Researchers developed a model to better understand how electrical stimulation affects individual nerve fibers, which could improve neuroprosthetics like cochlear implants.

## Contribution

A novel optimization procedure was introduced to fit computational models to individual nerve fiber responses with high precision.

## Key findings

- The model successfully reproduced detailed responses of individual auditory nerve fibers in guinea pigs.
- Parameter sets derived from the model allow for fiber-specific analysis of response properties like spike latency and refractory period.
- The method demonstrates high data consistency and model accuracy at sub-millisecond resolution.

## Abstract

Neuroprosthetics can partially restore the impaired system’s functionality.
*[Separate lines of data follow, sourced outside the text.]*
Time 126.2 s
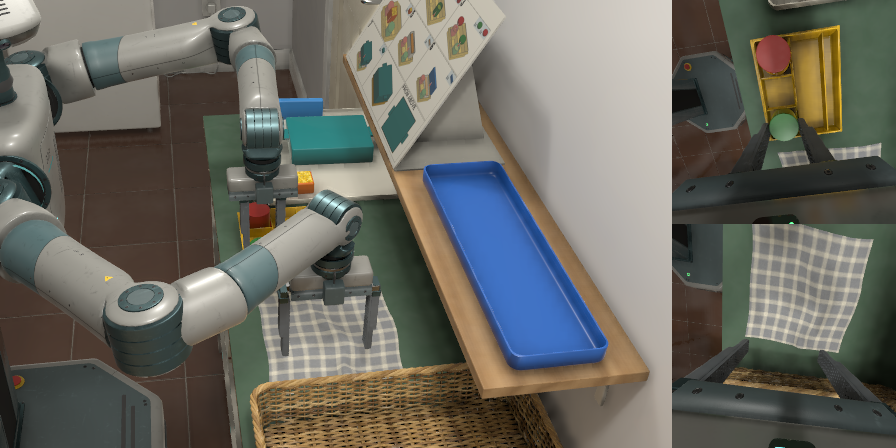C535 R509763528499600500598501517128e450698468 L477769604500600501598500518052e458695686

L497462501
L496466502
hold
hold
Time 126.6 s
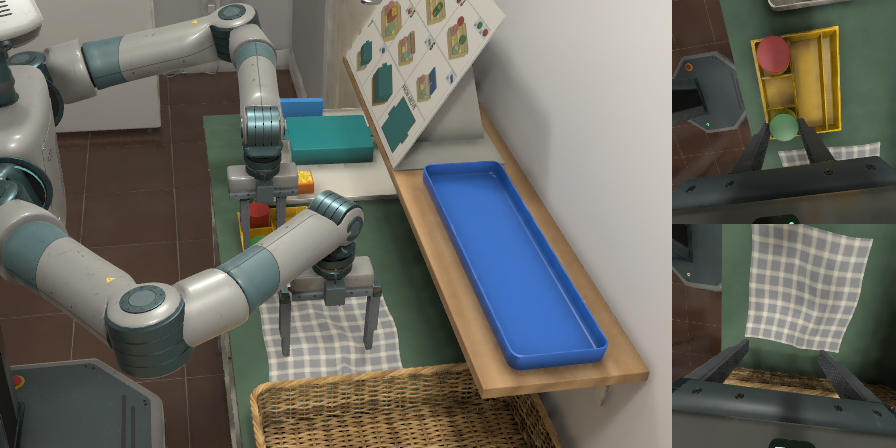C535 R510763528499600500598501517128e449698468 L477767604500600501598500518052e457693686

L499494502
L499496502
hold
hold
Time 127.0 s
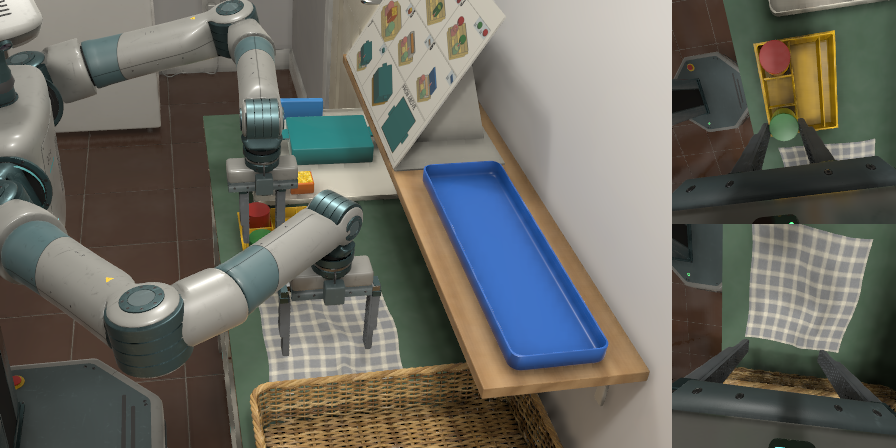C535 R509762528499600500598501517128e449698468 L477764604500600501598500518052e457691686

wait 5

To improve such prosthetics, a quantitative understanding of the electrical stimulation of nerve fibers is required. This knowledge can best be represented by computational models of the process. Currently, most models of electrically stimulated nerve fibers are based on many different datasets, which mainly consist of the average analysis values of recordings of many nerve fibers. While this is a valid approach for understanding the fundamental neurophysiological response properties, both the combination of many different datasets and the average analysis can confound details in the response of the nerve fiber. To improve computational models of electrically stimulated nerve fibers further, we propose an optimization procedure that can fit the parameters of a neuron model to the response of a single nerve fiber to pulse-train stimulation. We show that in this way, the model can reproduce a wide variety of fiber responses of electrically stimulated auditory nerve fibers of guinea pigs in a remarkably detailed way on a scale of less than 1 ms. This not only illustrates the ability of the model, but also the quality and consistency of the data. We analyze and discuss the certainty and generalizability of the parameter sets thus exposed. The model parameters found by the optimization procedure can then form the basis for a detailed fiber-by-fiber analysis, which we illustrate by a correlation analysis of the predicted response properties (e.g., spike latency and refractory period) in the fiber response.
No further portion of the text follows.